На хуторе жизнь будто остановилась. День сменял ночь, наступало очередное утро. Кричал, взлетев на жердь, петух, свидетельствуя о торжестве нового дня. Утки на озере сбились в стаю и вечерами улетали куда-то за лес, на кормежку. Озеро отцвело, водоросли осели на дно, вода стала чистой, и на глубине на многие метры были хорошо видны затопленные деревья. Огромные, в несколько обхватов стволы, сложенные там людьми или сваленные стихией, казалось, еще в прошлые века, когда повсюду здесь стоял лес, а потом что-то произошло и часть суши лункой будто провалилась в преисподнюю, образовав озеро. Зинаида однажды заплыла на середину и, убрав весло, посмотрела вниз. Голова закружилась, сердце кольнуло страхом, и она дрожащими руками стала торопливо загребать к берегу, на мель. В глазах потом долго стояли гигантские колонны бревен, черные, неподвижные и будто живые, но притворившиеся мертвыми. Некоторые из них стояли вертикально, торцами едва не достигая поверхности воды, как будто напряженно тянулись, чтобы глотнуть воздуха. Смотреть на них было особенно жутко. Но берега сияли песчаным покоем, зелеными луговинами. Везде был растворен тот покой, которого всего более и желает усталая душа. Лето медленно, почти незаметно, как августовский день в сумерки, перетекало в осень. Но ничего не менялось в буднях жителей хутора Сидоряты. И слава богу.

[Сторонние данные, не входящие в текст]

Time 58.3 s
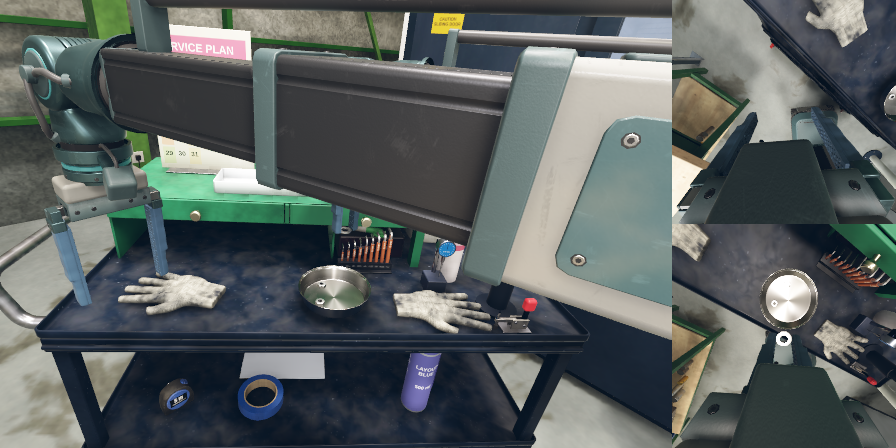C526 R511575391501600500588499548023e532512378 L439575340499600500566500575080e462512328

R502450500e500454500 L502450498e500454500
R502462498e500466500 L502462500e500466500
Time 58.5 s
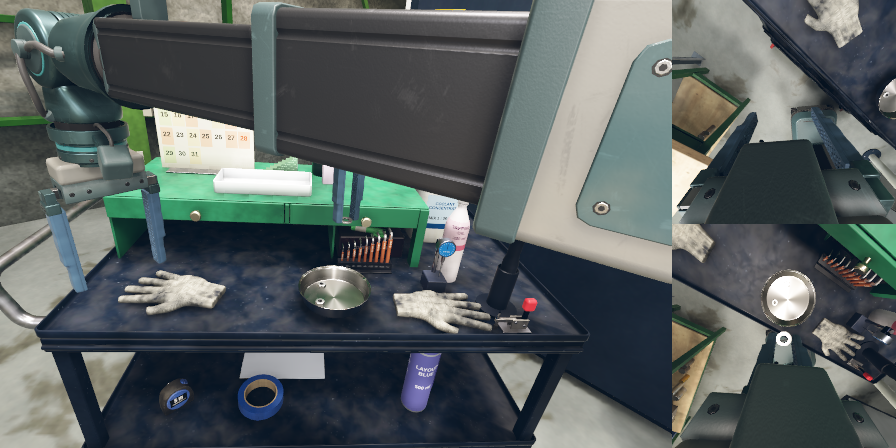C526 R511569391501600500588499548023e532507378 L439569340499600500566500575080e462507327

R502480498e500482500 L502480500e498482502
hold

Зинаида за лето загорела и еще сильней похудела. Иногда, по утрам спускаясь к озеру за водой, она зачерпывала ведро и заносила его под навес. Там, в тени, вода в ведре становилась непроницаемой и прекрасно заменяла зеркало. Зинаида становилась на колени, развязывала платок и, не дыша, чтобы не смутить поверхности воды и не нарушить совершенства зеркала, смотрела на свое отражение. Смуглое лицо ее, обрамленное темно-русыми волосами, старательно собранными в толстую косу, казалось ей то красивым, так что и она им восхищалась, то почти уродливым. Тогда она расплескивала свое зеркало, и серебряные брызги разлетались из-под смуглой ладони по земляному полу, по ее платью, по белым березовым жердям. Она торопливо раздевалась до пояса и так же торопливо, пока во дворе никого не было, умывалась. Потом приносила еще одно ведро, заливала в умывальник и звала племянников. Первыми выбегали на крыльцо Федя и Колюшка. Старший, Прокопий, будто уже понимая свое старшинство, выходил немного погодя, когда братья, вволю наплескавшись и набаловавшись, уже утирались. Вначале Колюшка, а потом и Федя стали звать ее мамой. Прокопий сперва поправлял их, злился, убегал на озеро и подолгу оттуда не возвращался. Но шли дни. Ничего не менялось вокруг. И мальчик смирился, привык. Зинаида находила его то на кладбище, то возле кельи монаха Нила, то где-нибудь на берегу. Молча брала его за руку и так же молча уводила домой. Он тоже не говорил ни слова. Крепко держал ее руку, изредка пожимая. Может, непроизвольно, а может, чтобы она понимала, как он ей рад. Зинаида понимала, что Прокоша сильнее своих братьев переживает смерть матери, что он еще не может смириться, и эти его побеги в одиночество — это своего рода попытки отыскать мать, почувствовать ее хоть как-то, хоть в чем-то.